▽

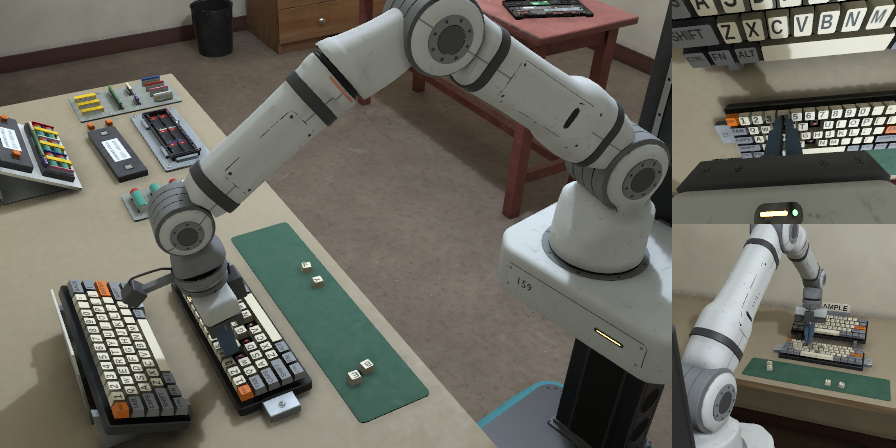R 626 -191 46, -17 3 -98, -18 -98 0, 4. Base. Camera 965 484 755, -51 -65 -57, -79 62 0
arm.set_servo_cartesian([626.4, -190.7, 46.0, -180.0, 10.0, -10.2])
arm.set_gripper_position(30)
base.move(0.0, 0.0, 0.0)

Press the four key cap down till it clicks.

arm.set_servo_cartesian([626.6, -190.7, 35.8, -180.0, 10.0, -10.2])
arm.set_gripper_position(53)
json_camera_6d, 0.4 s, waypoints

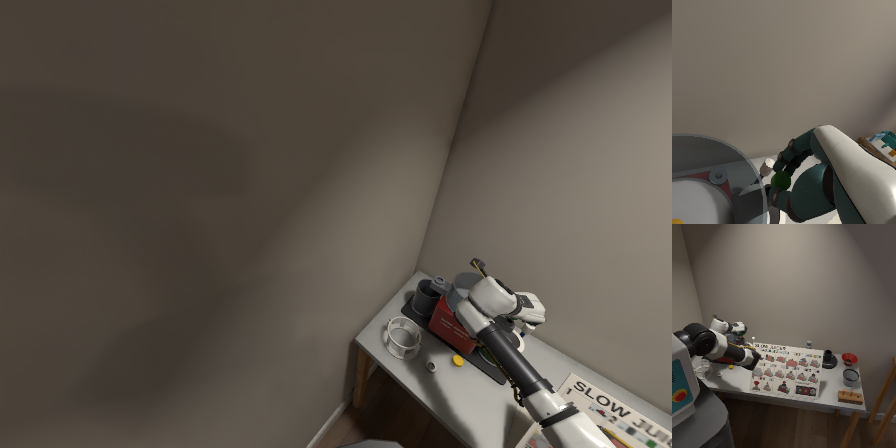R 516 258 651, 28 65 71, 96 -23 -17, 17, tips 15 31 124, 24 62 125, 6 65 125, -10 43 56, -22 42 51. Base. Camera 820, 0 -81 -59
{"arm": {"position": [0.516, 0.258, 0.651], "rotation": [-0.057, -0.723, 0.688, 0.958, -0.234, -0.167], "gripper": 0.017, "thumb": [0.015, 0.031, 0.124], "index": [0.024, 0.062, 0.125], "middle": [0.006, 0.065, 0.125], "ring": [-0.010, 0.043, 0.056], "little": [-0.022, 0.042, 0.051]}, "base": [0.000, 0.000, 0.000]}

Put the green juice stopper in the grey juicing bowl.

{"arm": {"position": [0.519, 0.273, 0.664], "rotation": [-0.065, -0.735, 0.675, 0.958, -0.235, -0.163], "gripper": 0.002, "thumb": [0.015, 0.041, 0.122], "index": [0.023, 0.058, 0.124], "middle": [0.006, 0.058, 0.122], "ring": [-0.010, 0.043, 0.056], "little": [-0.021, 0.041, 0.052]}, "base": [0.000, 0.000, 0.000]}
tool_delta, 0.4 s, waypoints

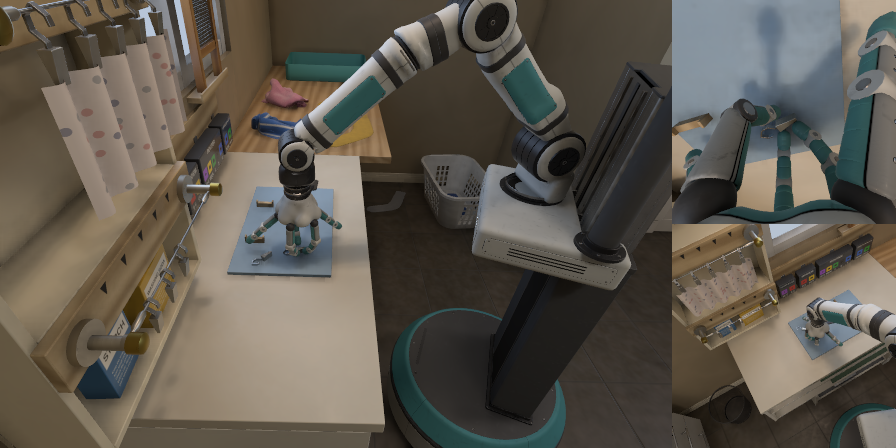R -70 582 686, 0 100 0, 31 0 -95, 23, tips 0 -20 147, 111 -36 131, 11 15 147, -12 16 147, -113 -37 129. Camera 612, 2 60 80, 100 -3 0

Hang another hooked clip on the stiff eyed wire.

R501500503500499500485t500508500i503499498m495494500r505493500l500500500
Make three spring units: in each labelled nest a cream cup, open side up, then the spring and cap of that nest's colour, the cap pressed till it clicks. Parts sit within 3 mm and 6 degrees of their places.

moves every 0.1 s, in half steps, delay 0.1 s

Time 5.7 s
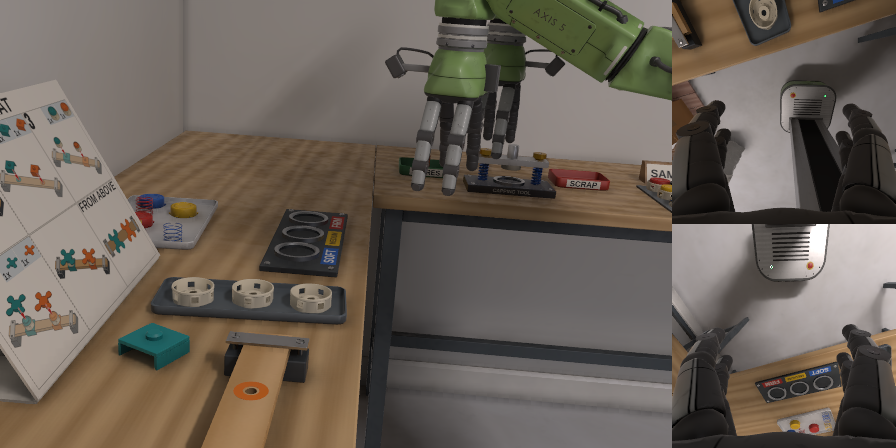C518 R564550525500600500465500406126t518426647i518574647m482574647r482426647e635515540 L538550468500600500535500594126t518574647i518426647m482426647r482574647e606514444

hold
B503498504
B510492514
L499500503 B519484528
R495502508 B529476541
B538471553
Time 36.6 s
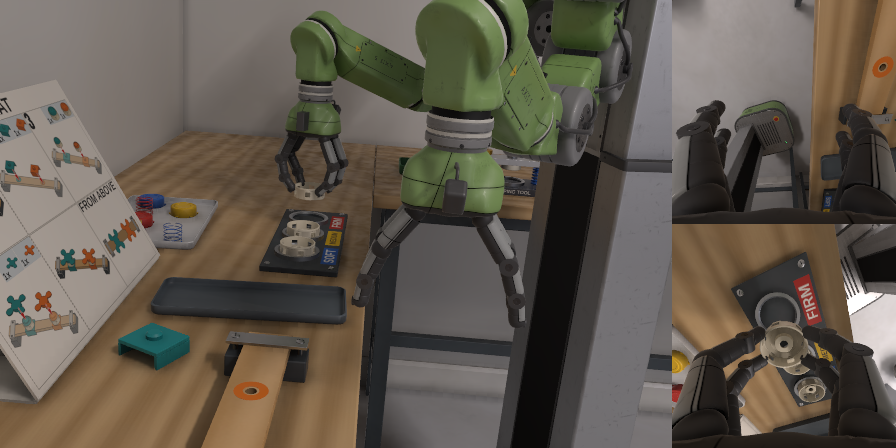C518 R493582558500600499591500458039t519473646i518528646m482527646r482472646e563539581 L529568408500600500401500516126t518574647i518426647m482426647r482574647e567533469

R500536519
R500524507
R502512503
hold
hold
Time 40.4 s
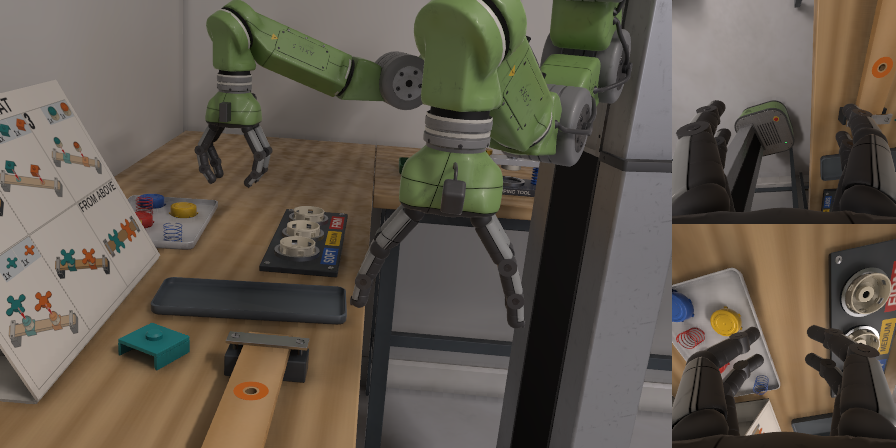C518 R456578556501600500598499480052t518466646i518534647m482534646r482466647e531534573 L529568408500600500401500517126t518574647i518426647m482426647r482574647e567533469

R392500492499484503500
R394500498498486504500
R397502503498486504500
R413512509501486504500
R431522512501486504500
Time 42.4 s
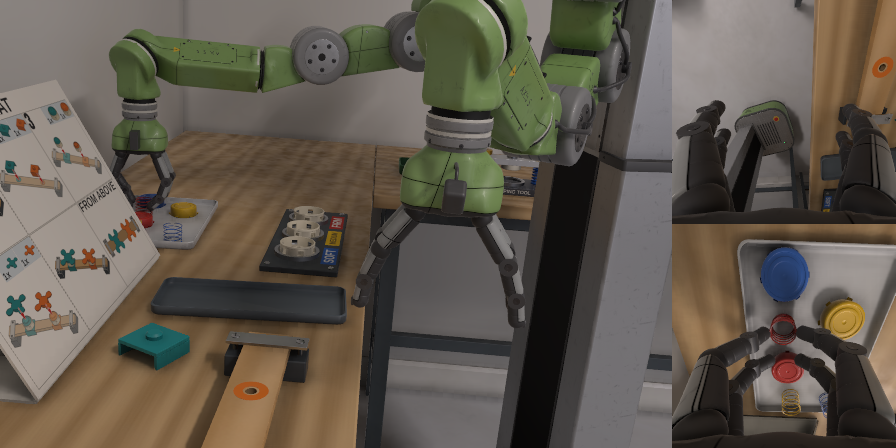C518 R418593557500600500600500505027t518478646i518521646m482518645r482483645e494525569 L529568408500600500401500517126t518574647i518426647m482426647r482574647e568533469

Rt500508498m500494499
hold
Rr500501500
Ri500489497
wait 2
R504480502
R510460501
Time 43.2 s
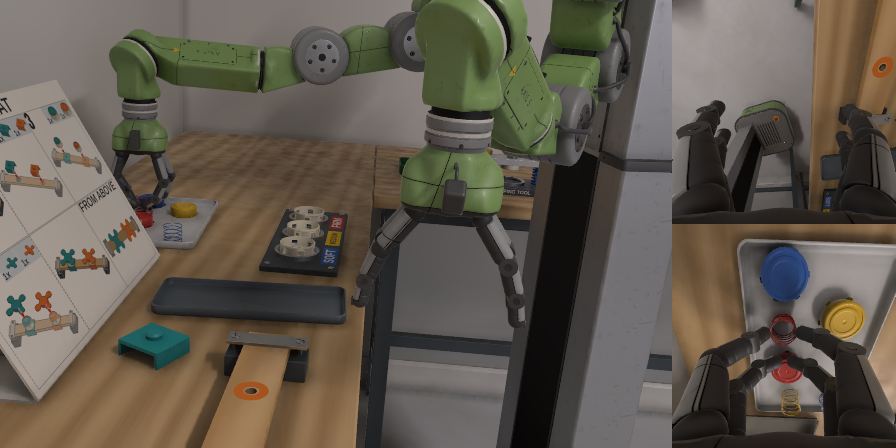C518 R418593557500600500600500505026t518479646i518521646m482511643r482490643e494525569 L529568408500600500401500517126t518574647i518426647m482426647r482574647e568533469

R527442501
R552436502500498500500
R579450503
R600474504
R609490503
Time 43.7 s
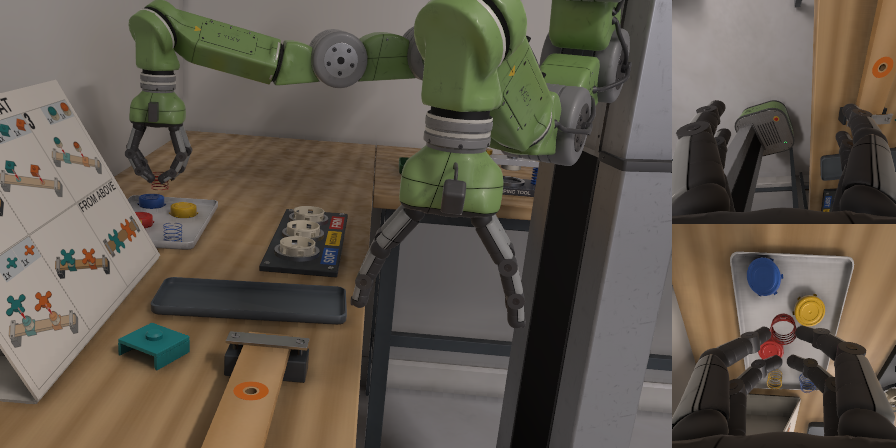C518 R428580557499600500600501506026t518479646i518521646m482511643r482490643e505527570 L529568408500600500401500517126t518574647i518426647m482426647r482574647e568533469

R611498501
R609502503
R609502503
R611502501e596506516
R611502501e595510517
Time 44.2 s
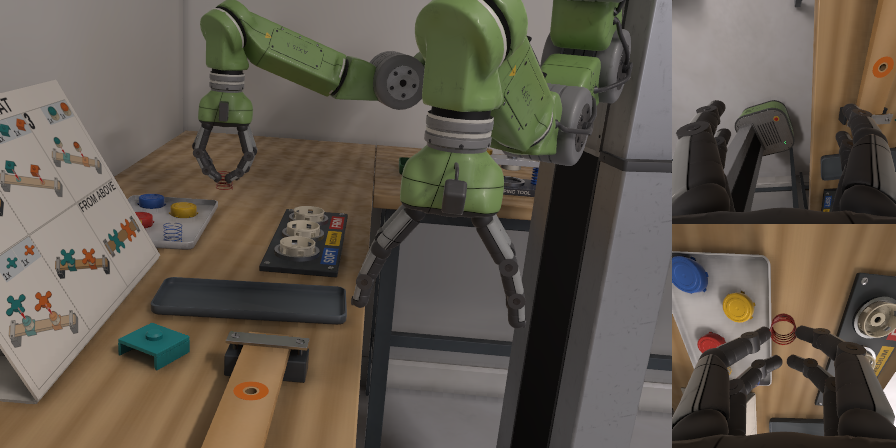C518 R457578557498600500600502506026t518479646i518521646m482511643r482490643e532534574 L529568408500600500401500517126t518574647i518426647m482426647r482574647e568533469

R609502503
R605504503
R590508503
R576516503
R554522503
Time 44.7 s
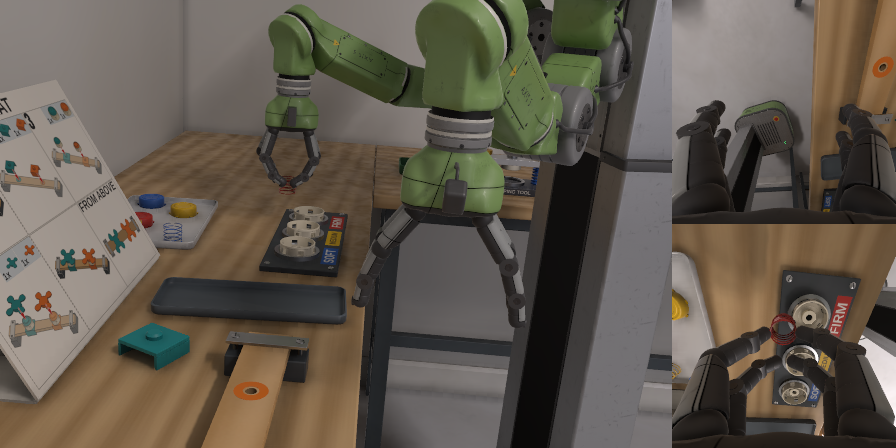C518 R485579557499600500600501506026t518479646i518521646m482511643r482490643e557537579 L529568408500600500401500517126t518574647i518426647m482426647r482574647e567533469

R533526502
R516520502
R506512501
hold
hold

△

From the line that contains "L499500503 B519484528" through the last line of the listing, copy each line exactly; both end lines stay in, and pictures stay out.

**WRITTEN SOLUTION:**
L499500503 B519484528
R495502508 B529476541
B538471553
Time 36.6 s
C518 R493582558500600499591500458039t519473646i518528646m482527646r482472646e563539581 L529568408500600500401500516126t518574647i518426647m482426647r482574647e567533469

R500536519
R500524507
R502512503
hold
hold
Time 40.4 s
C518 R456578556501600500598499480052t518466646i518534647m482534646r482466647e531534573 L529568408500600500401500517126t518574647i518426647m482426647r482574647e567533469

R392500492499484503500
R394500498498486504500
R397502503498486504500
R413512509501486504500
R431522512501486504500
Time 42.4 s
C518 R418593557500600500600500505027t518478646i518521646m482518645r482483645e494525569 L529568408500600500401500517126t518574647i518426647m482426647r482574647e568533469

Rt500508498m500494499
hold
Rr500501500
Ri500489497
wait 2
R504480502
R510460501
Time 43.2 s
C518 R418593557500600500600500505026t518479646i518521646m482511643r482490643e494525569 L529568408500600500401500517126t518574647i518426647m482426647r482574647e568533469

R527442501
R552436502500498500500
R579450503
R600474504
R609490503
Time 43.7 s
C518 R428580557499600500600501506026t518479646i518521646m482511643r482490643e505527570 L529568408500600500401500517126t518574647i518426647m482426647r482574647e568533469

R611498501
R609502503
R609502503
R611502501e596506516
R611502501e595510517
Time 44.2 s
C518 R457578557498600500600502506026t518479646i518521646m482511643r482490643e532534574 L529568408500600500401500517126t518574647i518426647m482426647r482574647e568533469

R609502503
R605504503
R590508503
R576516503
R554522503
Time 44.7 s
C518 R485579557499600500600501506026t518479646i518521646m482511643r482490643e557537579 L529568408500600500401500517126t518574647i518426647m482426647r482574647e567533469

R533526502
R516520502
R506512501
hold
hold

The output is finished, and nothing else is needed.